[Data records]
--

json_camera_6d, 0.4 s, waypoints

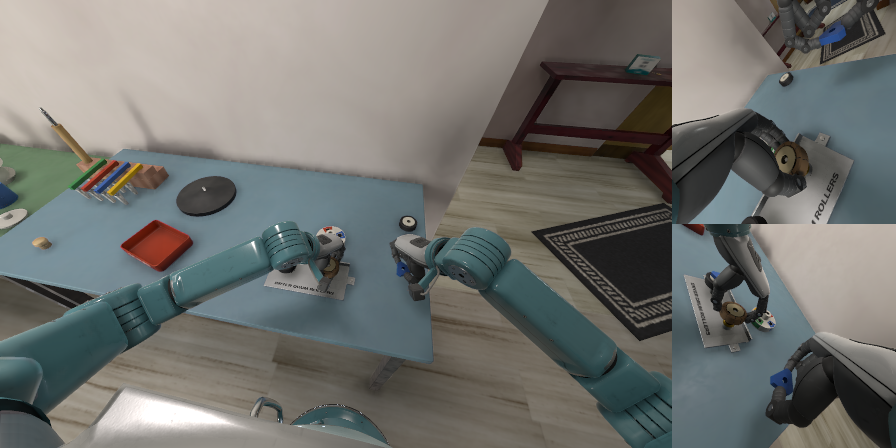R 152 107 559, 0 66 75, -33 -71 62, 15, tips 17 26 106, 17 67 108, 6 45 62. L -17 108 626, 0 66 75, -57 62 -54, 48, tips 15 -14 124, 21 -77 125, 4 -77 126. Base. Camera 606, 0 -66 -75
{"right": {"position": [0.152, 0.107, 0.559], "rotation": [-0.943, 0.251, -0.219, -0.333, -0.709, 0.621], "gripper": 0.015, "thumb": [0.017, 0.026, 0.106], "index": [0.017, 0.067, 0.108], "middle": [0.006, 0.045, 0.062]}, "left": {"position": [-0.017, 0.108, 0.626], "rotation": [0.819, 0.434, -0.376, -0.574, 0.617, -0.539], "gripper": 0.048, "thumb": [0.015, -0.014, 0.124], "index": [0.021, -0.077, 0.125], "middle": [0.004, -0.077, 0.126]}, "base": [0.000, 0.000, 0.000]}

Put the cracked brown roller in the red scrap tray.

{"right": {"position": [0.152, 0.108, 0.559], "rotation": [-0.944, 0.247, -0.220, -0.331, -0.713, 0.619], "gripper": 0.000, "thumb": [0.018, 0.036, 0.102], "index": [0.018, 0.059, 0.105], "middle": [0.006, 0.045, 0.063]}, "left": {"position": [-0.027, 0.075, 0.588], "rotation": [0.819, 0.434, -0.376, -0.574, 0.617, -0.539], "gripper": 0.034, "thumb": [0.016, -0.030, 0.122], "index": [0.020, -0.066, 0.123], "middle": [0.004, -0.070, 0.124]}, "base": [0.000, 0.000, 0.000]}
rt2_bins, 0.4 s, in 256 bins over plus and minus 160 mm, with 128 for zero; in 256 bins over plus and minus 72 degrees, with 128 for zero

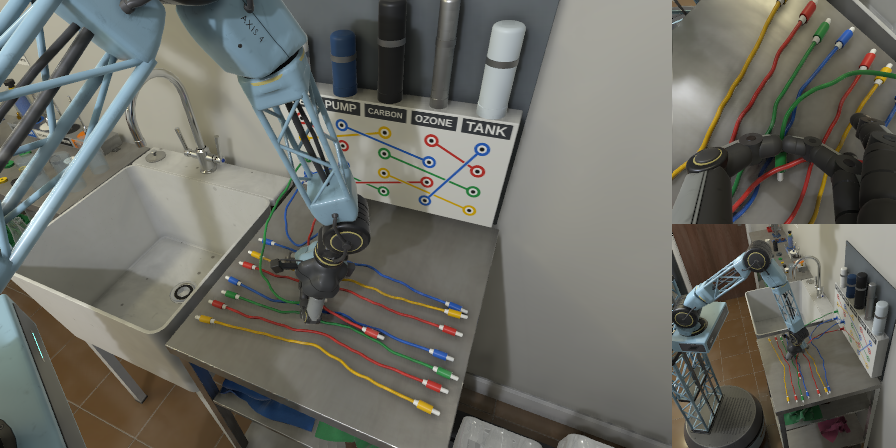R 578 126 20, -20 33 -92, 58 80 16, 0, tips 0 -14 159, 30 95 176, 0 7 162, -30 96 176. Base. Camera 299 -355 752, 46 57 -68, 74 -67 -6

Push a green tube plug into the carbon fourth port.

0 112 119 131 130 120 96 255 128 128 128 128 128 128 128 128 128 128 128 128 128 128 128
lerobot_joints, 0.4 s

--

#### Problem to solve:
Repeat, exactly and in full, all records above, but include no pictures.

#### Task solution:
json_camera_6d, 0.4 s, waypoints

R 152 107 559, 0 66 75, -33 -71 62, 15, tips 17 26 106, 17 67 108, 6 45 62. L -17 108 626, 0 66 75, -57 62 -54, 48, tips 15 -14 124, 21 -77 125, 4 -77 126. Base. Camera 606, 0 -66 -75
{"right": {"position": [0.152, 0.107, 0.559], "rotation": [-0.943, 0.251, -0.219, -0.333, -0.709, 0.621], "gripper": 0.015, "thumb": [0.017, 0.026, 0.106], "index": [0.017, 0.067, 0.108], "middle": [0.006, 0.045, 0.062]}, "left": {"position": [-0.017, 0.108, 0.626], "rotation": [0.819, 0.434, -0.376, -0.574, 0.617, -0.539], "gripper": 0.048, "thumb": [0.015, -0.014, 0.124], "index": [0.021, -0.077, 0.125], "middle": [0.004, -0.077, 0.126]}, "base": [0.000, 0.000, 0.000]}

Put the cracked brown roller in the red scrap tray.

{"right": {"position": [0.152, 0.108, 0.559], "rotation": [-0.944, 0.247, -0.220, -0.331, -0.713, 0.619], "gripper": 0.000, "thumb": [0.018, 0.036, 0.102], "index": [0.018, 0.059, 0.105], "middle": [0.006, 0.045, 0.063]}, "left": {"position": [-0.027, 0.075, 0.588], "rotation": [0.819, 0.434, -0.376, -0.574, 0.617, -0.539], "gripper": 0.034, "thumb": [0.016, -0.030, 0.122], "index": [0.020, -0.066, 0.123], "middle": [0.004, -0.070, 0.124]}, "base": [0.000, 0.000, 0.000]}
rt2_bins, 0.4 s, in 256 bins over plus and minus 160 mm, with 128 for zero; in 256 bins over plus and minus 72 degrees, with 128 for zero

R 578 126 20, -20 33 -92, 58 80 16, 0, tips 0 -14 159, 30 95 176, 0 7 162, -30 96 176. Base. Camera 299 -355 752, 46 57 -68, 74 -67 -6

Push a green tube plug into the carbon fourth port.

0 112 119 131 130 120 96 255 128 128 128 128 128 128 128 128 128 128 128 128 128 128 128
lerobot_joints, 0.4 s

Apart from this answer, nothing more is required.